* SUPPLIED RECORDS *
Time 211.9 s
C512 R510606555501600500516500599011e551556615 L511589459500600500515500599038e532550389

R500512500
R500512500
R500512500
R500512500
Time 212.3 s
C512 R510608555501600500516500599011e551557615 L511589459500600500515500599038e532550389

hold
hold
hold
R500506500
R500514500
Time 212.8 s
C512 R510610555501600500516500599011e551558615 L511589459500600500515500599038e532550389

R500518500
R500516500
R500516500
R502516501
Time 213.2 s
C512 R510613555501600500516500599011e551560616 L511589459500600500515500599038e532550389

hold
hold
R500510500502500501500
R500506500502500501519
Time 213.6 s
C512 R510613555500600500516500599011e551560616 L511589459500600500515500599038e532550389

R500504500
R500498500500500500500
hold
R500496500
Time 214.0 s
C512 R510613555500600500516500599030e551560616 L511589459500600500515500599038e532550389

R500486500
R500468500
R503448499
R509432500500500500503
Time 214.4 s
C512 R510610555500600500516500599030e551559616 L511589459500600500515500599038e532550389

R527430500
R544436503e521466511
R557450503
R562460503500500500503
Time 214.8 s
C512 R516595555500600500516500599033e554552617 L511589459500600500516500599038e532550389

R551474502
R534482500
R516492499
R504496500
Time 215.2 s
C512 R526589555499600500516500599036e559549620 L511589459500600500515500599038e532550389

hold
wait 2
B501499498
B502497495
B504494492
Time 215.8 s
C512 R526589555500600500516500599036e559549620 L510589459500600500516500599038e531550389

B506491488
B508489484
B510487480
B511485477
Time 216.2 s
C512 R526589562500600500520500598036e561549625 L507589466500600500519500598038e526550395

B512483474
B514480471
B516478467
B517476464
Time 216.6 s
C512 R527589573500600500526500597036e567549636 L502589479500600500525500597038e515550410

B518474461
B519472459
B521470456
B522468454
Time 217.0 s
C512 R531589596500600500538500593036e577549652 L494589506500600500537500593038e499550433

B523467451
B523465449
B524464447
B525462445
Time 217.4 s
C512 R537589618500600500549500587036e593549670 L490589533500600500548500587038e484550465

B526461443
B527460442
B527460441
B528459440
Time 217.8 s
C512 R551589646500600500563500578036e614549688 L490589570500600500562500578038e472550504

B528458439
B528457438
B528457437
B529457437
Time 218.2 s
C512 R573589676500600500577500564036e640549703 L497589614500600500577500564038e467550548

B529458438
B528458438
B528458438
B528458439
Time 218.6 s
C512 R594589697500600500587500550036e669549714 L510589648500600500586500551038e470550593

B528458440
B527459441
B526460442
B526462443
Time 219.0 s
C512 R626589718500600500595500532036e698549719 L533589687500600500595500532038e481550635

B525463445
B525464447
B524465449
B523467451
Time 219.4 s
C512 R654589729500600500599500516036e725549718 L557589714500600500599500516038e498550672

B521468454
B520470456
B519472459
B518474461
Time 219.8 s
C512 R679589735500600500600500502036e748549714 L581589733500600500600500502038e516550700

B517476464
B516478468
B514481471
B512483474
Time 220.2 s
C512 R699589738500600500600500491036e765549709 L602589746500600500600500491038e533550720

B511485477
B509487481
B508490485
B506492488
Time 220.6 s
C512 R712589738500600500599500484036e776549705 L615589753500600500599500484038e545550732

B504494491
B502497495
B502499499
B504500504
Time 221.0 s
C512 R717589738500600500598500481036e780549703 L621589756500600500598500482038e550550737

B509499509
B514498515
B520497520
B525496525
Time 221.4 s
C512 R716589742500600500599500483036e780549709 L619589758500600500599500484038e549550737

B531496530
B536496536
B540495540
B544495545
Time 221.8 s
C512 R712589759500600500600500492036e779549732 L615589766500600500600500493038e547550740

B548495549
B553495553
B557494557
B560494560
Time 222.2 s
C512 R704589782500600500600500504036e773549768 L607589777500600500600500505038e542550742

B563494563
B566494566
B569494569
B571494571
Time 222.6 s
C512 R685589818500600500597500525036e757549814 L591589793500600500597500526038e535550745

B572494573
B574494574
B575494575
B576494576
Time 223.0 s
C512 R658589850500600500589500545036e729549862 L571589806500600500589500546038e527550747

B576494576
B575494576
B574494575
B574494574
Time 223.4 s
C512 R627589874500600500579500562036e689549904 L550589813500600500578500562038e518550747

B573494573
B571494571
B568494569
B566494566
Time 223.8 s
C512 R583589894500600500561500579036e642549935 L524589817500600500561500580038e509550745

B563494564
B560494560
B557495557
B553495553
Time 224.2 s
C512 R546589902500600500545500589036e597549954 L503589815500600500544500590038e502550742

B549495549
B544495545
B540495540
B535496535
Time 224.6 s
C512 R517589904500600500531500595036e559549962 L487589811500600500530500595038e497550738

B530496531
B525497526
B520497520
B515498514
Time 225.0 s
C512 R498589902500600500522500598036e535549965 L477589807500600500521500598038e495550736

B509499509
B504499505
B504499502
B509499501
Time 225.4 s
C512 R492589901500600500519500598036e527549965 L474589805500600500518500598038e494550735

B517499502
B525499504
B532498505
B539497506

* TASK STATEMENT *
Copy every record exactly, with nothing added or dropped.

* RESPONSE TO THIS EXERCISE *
Time 211.9 s
C512 R510606555501600500516500599011e551556615 L511589459500600500515500599038e532550389

R500512500
R500512500
R500512500
R500512500
Time 212.3 s
C512 R510608555501600500516500599011e551557615 L511589459500600500515500599038e532550389

hold
hold
hold
R500506500
R500514500
Time 212.8 s
C512 R510610555501600500516500599011e551558615 L511589459500600500515500599038e532550389

R500518500
R500516500
R500516500
R502516501
Time 213.2 s
C512 R510613555501600500516500599011e551560616 L511589459500600500515500599038e532550389

hold
hold
R500510500502500501500
R500506500502500501519
Time 213.6 s
C512 R510613555500600500516500599011e551560616 L511589459500600500515500599038e532550389

R500504500
R500498500500500500500
hold
R500496500
Time 214.0 s
C512 R510613555500600500516500599030e551560616 L511589459500600500515500599038e532550389

R500486500
R500468500
R503448499
R509432500500500500503
Time 214.4 s
C512 R510610555500600500516500599030e551559616 L511589459500600500515500599038e532550389

R527430500
R544436503e521466511
R557450503
R562460503500500500503
Time 214.8 s
C512 R516595555500600500516500599033e554552617 L511589459500600500516500599038e532550389

R551474502
R534482500
R516492499
R504496500
Time 215.2 s
C512 R526589555499600500516500599036e559549620 L511589459500600500515500599038e532550389

hold
wait 2
B501499498
B502497495
B504494492
Time 215.8 s
C512 R526589555500600500516500599036e559549620 L510589459500600500516500599038e531550389

B506491488
B508489484
B510487480
B511485477
Time 216.2 s
C512 R526589562500600500520500598036e561549625 L507589466500600500519500598038e526550395

B512483474
B514480471
B516478467
B517476464
Time 216.6 s
C512 R527589573500600500526500597036e567549636 L502589479500600500525500597038e515550410

B518474461
B519472459
B521470456
B522468454
Time 217.0 s
C512 R531589596500600500538500593036e577549652 L494589506500600500537500593038e499550433

B523467451
B523465449
B524464447
B525462445
Time 217.4 s
C512 R537589618500600500549500587036e593549670 L490589533500600500548500587038e484550465

B526461443
B527460442
B527460441
B528459440
Time 217.8 s
C512 R551589646500600500563500578036e614549688 L490589570500600500562500578038e472550504

B528458439
B528457438
B528457437
B529457437
Time 218.2 s
C512 R573589676500600500577500564036e640549703 L497589614500600500577500564038e467550548

B529458438
B528458438
B528458438
B528458439
Time 218.6 s
C512 R594589697500600500587500550036e669549714 L510589648500600500586500551038e470550593

B528458440
B527459441
B526460442
B526462443
Time 219.0 s
C512 R626589718500600500595500532036e698549719 L533589687500600500595500532038e481550635

B525463445
B525464447
B524465449
B523467451
Time 219.4 s
C512 R654589729500600500599500516036e725549718 L557589714500600500599500516038e498550672

B521468454
B520470456
B519472459
B518474461
Time 219.8 s
C512 R679589735500600500600500502036e748549714 L581589733500600500600500502038e516550700

B517476464
B516478468
B514481471
B512483474
Time 220.2 s
C512 R699589738500600500600500491036e765549709 L602589746500600500600500491038e533550720

B511485477
B509487481
B508490485
B506492488
Time 220.6 s
C512 R712589738500600500599500484036e776549705 L615589753500600500599500484038e545550732

B504494491
B502497495
B502499499
B504500504
Time 221.0 s
C512 R717589738500600500598500481036e780549703 L621589756500600500598500482038e550550737

B509499509
B514498515
B520497520
B525496525
Time 221.4 s
C512 R716589742500600500599500483036e780549709 L619589758500600500599500484038e549550737

B531496530
B536496536
B540495540
B544495545
Time 221.8 s
C512 R712589759500600500600500492036e779549732 L615589766500600500600500493038e547550740

B548495549
B553495553
B557494557
B560494560
Time 222.2 s
C512 R704589782500600500600500504036e773549768 L607589777500600500600500505038e542550742

B563494563
B566494566
B569494569
B571494571
Time 222.6 s
C512 R685589818500600500597500525036e757549814 L591589793500600500597500526038e535550745

B572494573
B574494574
B575494575
B576494576
Time 223.0 s
C512 R658589850500600500589500545036e729549862 L571589806500600500589500546038e527550747

B576494576
B575494576
B574494575
B574494574
Time 223.4 s
C512 R627589874500600500579500562036e689549904 L550589813500600500578500562038e518550747

B573494573
B571494571
B568494569
B566494566
Time 223.8 s
C512 R583589894500600500561500579036e642549935 L524589817500600500561500580038e509550745

B563494564
B560494560
B557495557
B553495553
Time 224.2 s
C512 R546589902500600500545500589036e597549954 L503589815500600500544500590038e502550742

B549495549
B544495545
B540495540
B535496535
Time 224.6 s
C512 R517589904500600500531500595036e559549962 L487589811500600500530500595038e497550738

B530496531
B525497526
B520497520
B515498514
Time 225.0 s
C512 R498589902500600500522500598036e535549965 L477589807500600500521500598038e495550736

B509499509
B504499505
B504499502
B509499501
Time 225.4 s
C512 R492589901500600500519500598036e527549965 L474589805500600500518500598038e494550735

B517499502
B525499504
B532498505
B539497506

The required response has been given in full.